I shall say nothing about the never to be sufficiently esteemed climate of California, nor even allude to the windjammers of Loz Onglaze. The last word concerning those enthusiasts was spoken by a San Francisco man who, addressing the people of “Los,” explained how the city might overcome the slight handicap imposed by its distance from the sea. “Lay an iron pipe to tidewater,” he advised; “and then, if you can suck as hard as you can blow, you will presently have the ocean at your doors.” It would be difficult to improve on that criticism. And so, instead of praising the climate, I will gladly testify that it is easier to live in this part of the country than anywhere east of the Sierras. And San Diego impresses me as the easiest place in the state to live, the year round.


[p 281]
The mechanical effort of existence is reduced to its minimum in La Jolla, a suburb of San Diego, where I am opposing a holiday indolence to pen these desultory lines. “There’s lots of good fish in the sea” that beats against this rockbound but not stern coast, and there is a fish market in the village. But each day I see the sign in the window, “No fish.” The fisherman, I am told, is “very independent,” a euphemism for tired, perhaps. He casts his hooks and nets only when the spirit moves him, and is not impelled to the sea by sordid motives. A true fisherman, I thought, though he never change his window sign.
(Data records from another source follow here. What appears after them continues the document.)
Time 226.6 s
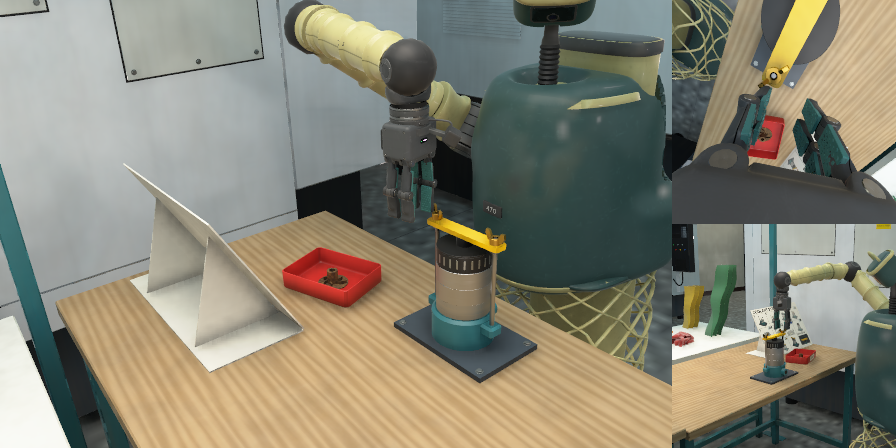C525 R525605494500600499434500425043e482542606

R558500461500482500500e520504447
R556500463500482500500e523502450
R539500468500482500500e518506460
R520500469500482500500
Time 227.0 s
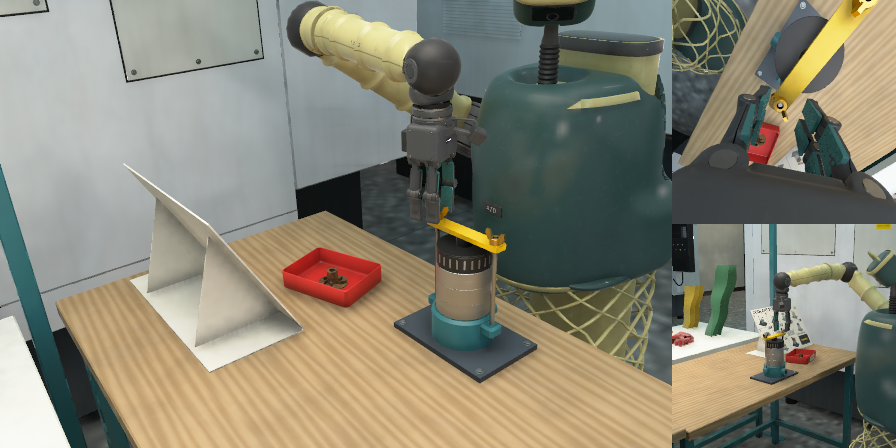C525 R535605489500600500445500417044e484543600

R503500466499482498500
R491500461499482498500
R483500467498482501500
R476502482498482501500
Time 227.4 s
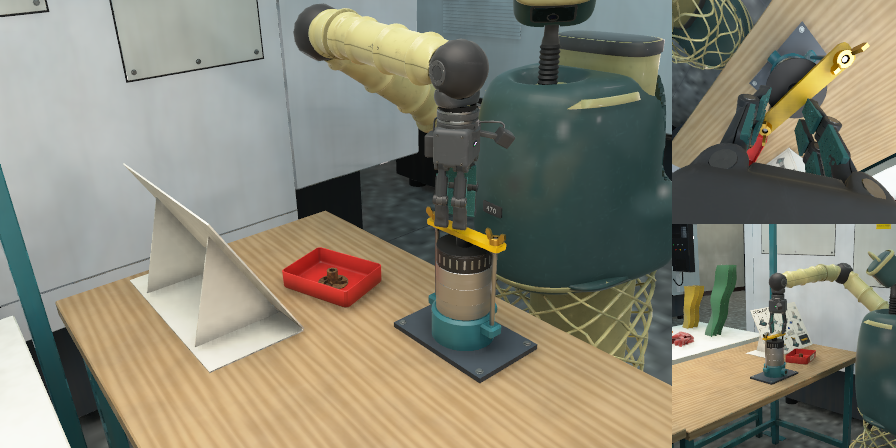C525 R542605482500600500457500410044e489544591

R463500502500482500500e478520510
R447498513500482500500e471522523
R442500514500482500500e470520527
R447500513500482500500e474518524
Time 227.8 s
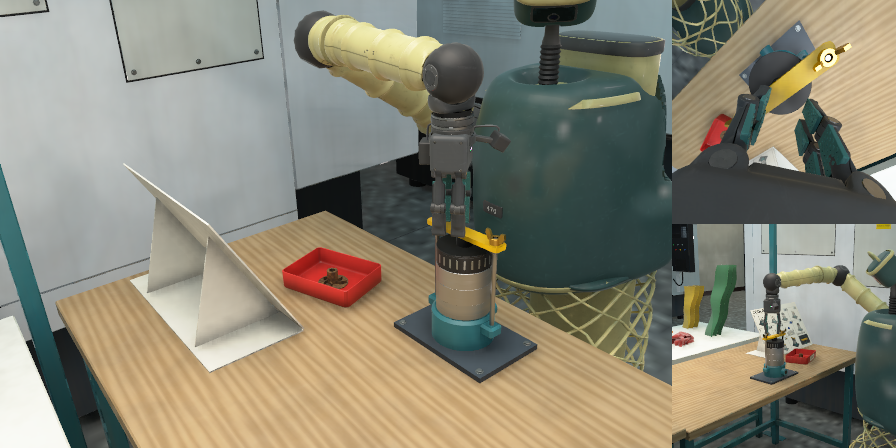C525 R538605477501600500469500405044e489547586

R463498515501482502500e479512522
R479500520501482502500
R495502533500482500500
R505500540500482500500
To-day’s newspapers contain the protest of the governor of Lower California against the proposed annexing of his territory by the United States, SeÑor Cantu may be a hairless dog in the manger; he may, as he claims, represent the seething patriotism of all but a negligible percentage of the population; but he is no doubt correct in merely asserting that the peninsula will not be annexed. Incidentally, he is on sure ground when he attributes the chaos in Mexican affairs to “conflicting political criteria.” It is all of that. So far as I have casually discovered, there is no active annexation sentiment on this side of the border, for there is no hope of overcoming that provision in the Mexican constitution which makes it a [p 282] />matter of high treason to encourage a movement for the diminution of Mexican territory.


Gov. Cantu’s phrase, “conflicting political criteria,” applies rather happily to the doings in Paris these days. The Peace conference and prohibition in the United States are perhaps the two most prominent topics before the public, and they are the two things which I have not heard mentioned since I began my travels.